Auf unserem weiteren Weg kommen wir vorbei an Whitehall im Regierungsviertel und der Downing Street 10, dem Wohnsitz der Premierministerin May, natürlich sehen wir das Gebäude nur hinter einem stark gesicherten Zaun mit Wachmännern davor und Mrs May kommt leider auch nicht vorbei. Wir nähern uns immer weiter den beiden Sehenswürdigkeiten Londons, die jeder kennt und unbedingt gesehen haben muss: Dem Big Ben und dem London Eye. Von hier aus haben wir Freizeit, um die Gegend zu erkunden und uns nach dem langen Fußmarsch quer durch London auszuruhen, bis dann um 17 Uhr der Evensong in der Westminster Abbey auf uns wartet. Die Andacht bietet uns auch die Möglichkeit, das imposante Gebäude von innen zu bestaunen, in dem die Krönungen des britischen Königshauses seit ca. einem Jahrtausend stattfinden, sowie William und Kate geheiratet haben. Den Westminster Abbey Boys Choir können wir ebenfalls hören. Nach dieser entschleunigenden Dreiviertelstunde können wir unseren Abend frei gestalten. Die Lehrer und einige Schüler unternehmen eine Fahrt mit der Emirates Air Line, einer Seilbahn, die -vor allem bei Dunkelheit- einen fantastischen Ausblick auf unter anderem die Themse, die O2 Arena und Canary Wharf, den Bürogebäudekomplex Londons, ermöglicht. Andere Schüler sind froh, endlich zur Oxford Street zu können, um in den Läden zu stöbern, die es in Bielefeld und der Umgebung nicht gibt (z.B. Victoria’s Secret). Wieder andere nutzen noch die restliche Zeit bis zur Nachtruhe um 23 Uhr, um sich etwas Leckeres zu essen zu besorgen, den Tag dann ruhig ausklingen zu lassen und wieder zum Hostel zurück zu fahren, damit die zweite Nacht etwas länger und erholsamer ist als die erste.

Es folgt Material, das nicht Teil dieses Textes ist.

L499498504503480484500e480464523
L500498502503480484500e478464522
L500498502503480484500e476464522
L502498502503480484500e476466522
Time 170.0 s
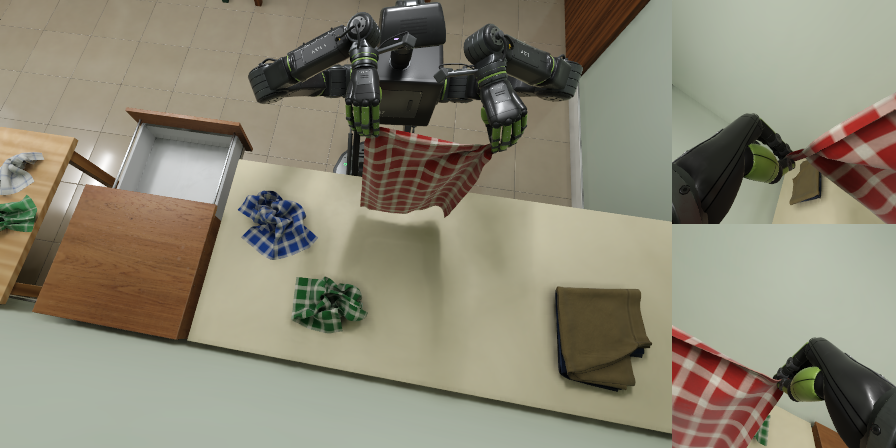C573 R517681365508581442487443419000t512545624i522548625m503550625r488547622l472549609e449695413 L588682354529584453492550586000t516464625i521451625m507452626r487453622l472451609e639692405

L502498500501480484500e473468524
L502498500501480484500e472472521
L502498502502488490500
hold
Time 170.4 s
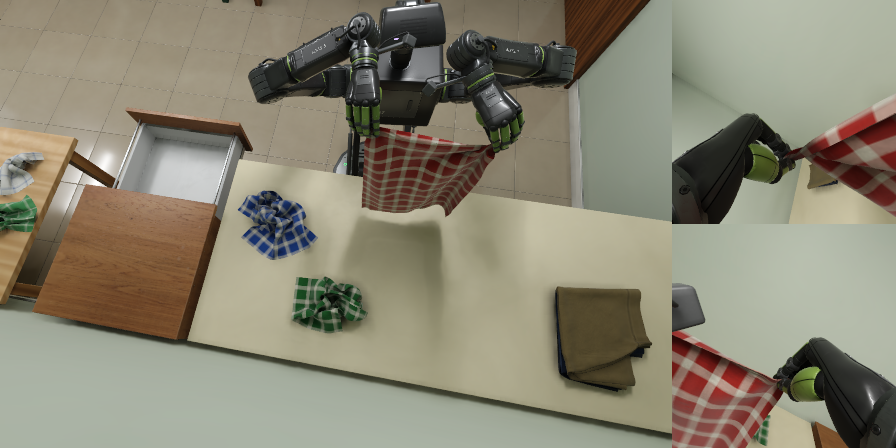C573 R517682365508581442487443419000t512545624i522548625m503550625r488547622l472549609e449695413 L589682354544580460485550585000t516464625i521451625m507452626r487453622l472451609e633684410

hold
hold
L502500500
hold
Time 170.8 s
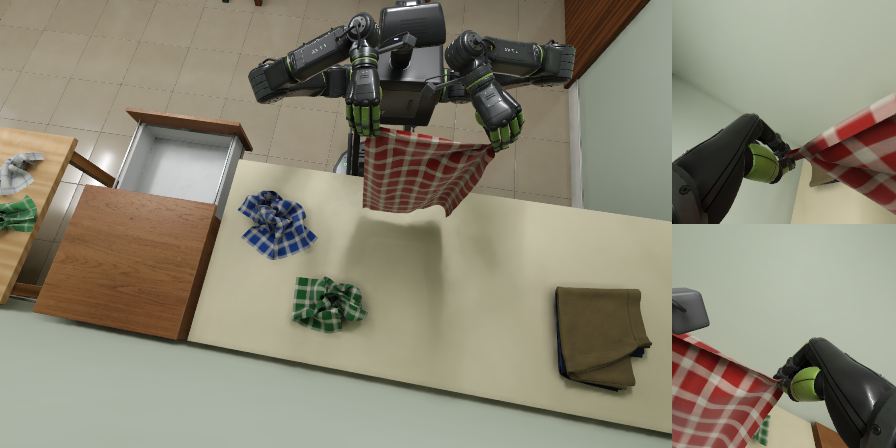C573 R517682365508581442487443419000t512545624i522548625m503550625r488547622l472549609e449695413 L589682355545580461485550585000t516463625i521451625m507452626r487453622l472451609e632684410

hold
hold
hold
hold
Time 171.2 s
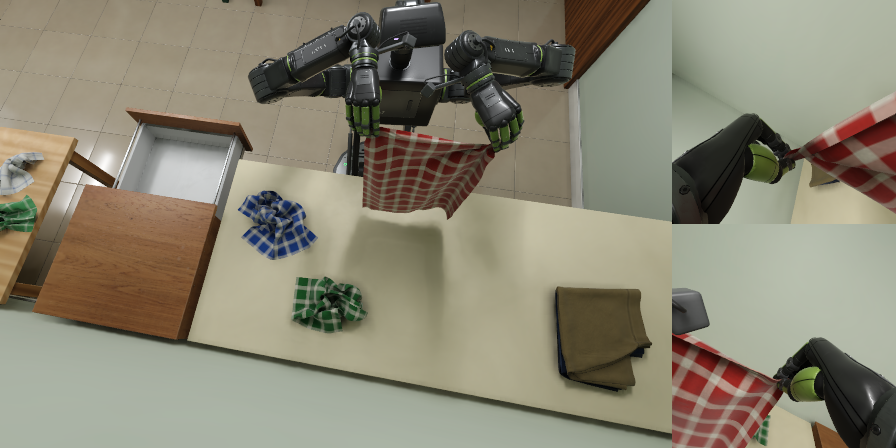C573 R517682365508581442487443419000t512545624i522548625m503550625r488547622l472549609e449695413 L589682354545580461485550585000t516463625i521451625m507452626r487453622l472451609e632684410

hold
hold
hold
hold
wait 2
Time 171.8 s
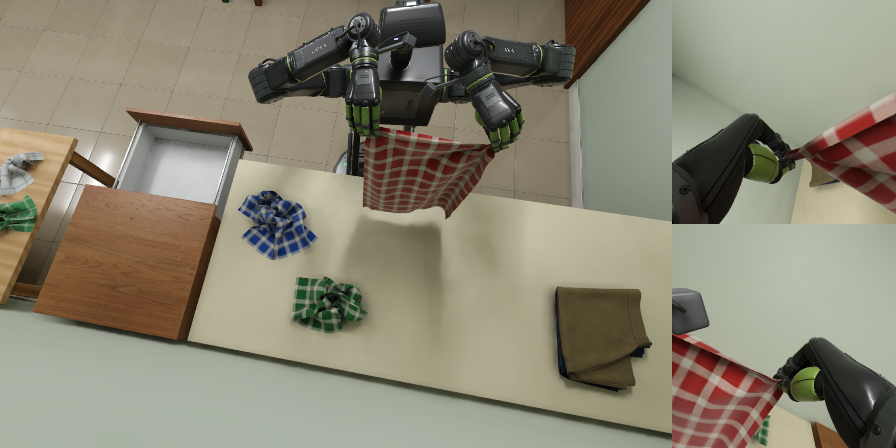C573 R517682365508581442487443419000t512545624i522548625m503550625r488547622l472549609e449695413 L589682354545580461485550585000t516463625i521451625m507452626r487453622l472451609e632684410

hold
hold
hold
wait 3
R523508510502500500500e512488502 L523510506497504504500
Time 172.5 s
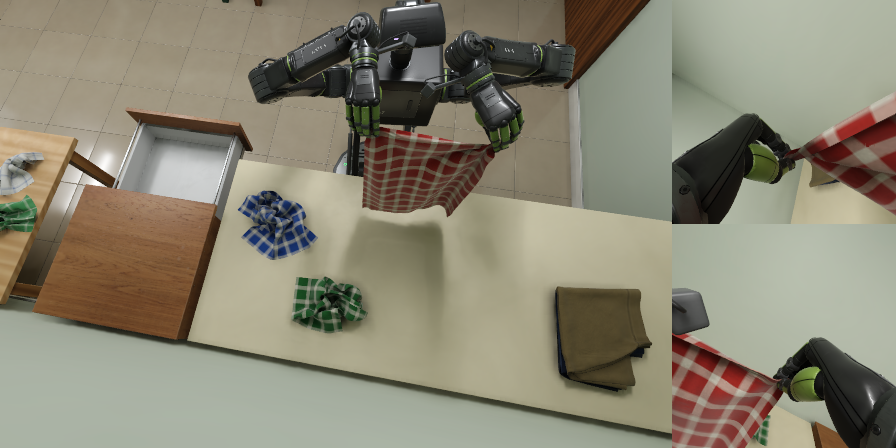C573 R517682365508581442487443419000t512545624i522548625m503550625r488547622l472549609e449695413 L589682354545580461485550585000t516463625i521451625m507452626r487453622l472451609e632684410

Am nächsten Morgen nach dem Frühstück geht es für uns nach einem Abstecher zur Saint Paul’s Cathedral -der Kathedrale Londons schlechthin- zum Globe Theatre, dem Theater Shakespeares, welches so original wie möglich nachgebaut wurde, nachdem ein Brand es aufgrund eines missglückten special effects komplett zerstört hatte, es wiederaufgebaut, aber nach kurzer Zeit erneut dem Erdboden gleichgemacht wurde. Auf dem Weg müssen wir über die Themse und überqueren die Millennium Bridge, die uns einen Blick auf die Tower Bridge und viele andere bekannte Gebäude ermöglicht. Die müssen aber erst einmal warten, bis wir uns mit Shakespeare und seinem Globe befasst haben. Unser Guide ist ein Schauspieler und klärt uns gleich zu Anfang auf unterhaltsame Weise auf, dass er uns keinen Vortrag über die Person Shakespeare halten will. Er erzählt uns die Geschichte des Globe Theaters und schärft uns ein, dass Shakespeare nicht das Ziel hatte, literarisch besonders schöne Theaterstücke zu schreiben, die sprachlich so wundervoll sind, dass einem das Herz aufblüht und man alles analysiert und die Tiefen ergründen möchte. Nein. ‘‘Money is honey‘‘ – Geld ist Honig. Shakespeare wollte Geld verdienen mit dem, was er schrieb. Es sollte unterhalten und die Menschen dazu bringen, die Theater zu besuchen, damit es in den Kassen klingelt. Das ändert aber nichts daran, dass Shakespeares Werke unglaublich gut sind und ihn heute fast jeder aufgrund seiner so berühmt gewordenen Stücke kennt.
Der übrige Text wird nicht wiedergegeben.